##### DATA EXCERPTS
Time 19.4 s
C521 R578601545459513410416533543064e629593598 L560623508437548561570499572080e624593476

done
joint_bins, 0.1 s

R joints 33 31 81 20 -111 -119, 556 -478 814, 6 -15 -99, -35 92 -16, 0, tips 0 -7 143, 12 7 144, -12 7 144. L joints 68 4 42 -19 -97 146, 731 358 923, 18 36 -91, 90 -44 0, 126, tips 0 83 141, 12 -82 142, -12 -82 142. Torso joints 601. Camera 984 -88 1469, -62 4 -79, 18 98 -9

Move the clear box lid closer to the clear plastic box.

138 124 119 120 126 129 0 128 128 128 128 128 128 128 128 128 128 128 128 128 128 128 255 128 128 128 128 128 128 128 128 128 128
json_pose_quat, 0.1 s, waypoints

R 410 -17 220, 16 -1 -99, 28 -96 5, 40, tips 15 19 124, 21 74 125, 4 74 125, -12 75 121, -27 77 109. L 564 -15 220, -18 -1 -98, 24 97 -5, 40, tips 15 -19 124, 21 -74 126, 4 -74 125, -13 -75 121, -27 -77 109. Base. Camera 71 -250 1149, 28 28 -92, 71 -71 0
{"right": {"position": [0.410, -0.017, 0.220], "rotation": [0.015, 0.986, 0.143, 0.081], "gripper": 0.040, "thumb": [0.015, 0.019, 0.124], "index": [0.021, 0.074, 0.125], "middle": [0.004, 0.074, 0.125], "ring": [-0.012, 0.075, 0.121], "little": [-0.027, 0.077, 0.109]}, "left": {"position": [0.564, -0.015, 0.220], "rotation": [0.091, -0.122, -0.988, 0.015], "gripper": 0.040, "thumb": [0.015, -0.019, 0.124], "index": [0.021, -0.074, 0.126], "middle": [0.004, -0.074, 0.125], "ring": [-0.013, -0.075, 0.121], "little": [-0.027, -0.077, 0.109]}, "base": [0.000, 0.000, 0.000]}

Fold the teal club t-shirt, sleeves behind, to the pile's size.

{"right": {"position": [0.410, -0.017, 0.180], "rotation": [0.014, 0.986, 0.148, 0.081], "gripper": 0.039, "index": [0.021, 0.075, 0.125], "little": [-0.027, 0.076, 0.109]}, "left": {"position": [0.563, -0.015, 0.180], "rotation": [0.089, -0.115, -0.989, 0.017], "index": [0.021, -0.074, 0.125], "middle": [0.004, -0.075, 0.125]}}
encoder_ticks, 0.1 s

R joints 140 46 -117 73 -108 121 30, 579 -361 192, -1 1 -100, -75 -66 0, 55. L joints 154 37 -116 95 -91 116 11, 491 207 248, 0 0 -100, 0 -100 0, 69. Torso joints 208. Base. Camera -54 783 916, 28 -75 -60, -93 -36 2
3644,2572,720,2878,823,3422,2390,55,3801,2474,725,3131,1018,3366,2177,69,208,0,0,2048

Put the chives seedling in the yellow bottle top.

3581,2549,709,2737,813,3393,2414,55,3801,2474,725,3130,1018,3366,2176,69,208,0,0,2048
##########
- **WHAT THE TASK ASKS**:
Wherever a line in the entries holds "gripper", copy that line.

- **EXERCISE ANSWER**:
{"right": {"position": [0.410, -0.017, 0.220], "rotation": [0.015, 0.986, 0.143, 0.081], "gripper": 0.040, "thumb": [0.015, 0.019, 0.124], "index": [0.021, 0.074, 0.125], "middle": [0.004, 0.074, 0.125], "ring": [-0.012, 0.075, 0.121], "little": [-0.027, 0.077, 0.109]}, "left": {"position": [0.564, -0.015, 0.220], "rotation": [0.091, -0.122, -0.988, 0.015], "gripper": 0.040, "thumb": [0.015, -0.019, 0.124], "index": [0.021, -0.074, 0.126], "middle": [0.004, -0.074, 0.125], "ring": [-0.013, -0.075, 0.121], "little": [-0.027, -0.077, 0.109]}, "base": [0.000, 0.000, 0.000]}
{"right": {"position": [0.410, -0.017, 0.180], "rotation": [0.014, 0.986, 0.148, 0.081], "gripper": 0.039, "index": [0.021, 0.075, 0.125], "little": [-0.027, 0.076, 0.109]}, "left": {"position": [0.563, -0.015, 0.180], "rotation": [0.089, -0.115, -0.989, 0.017], "index": [0.021, -0.074, 0.125], "middle": [0.004, -0.075, 0.125]}}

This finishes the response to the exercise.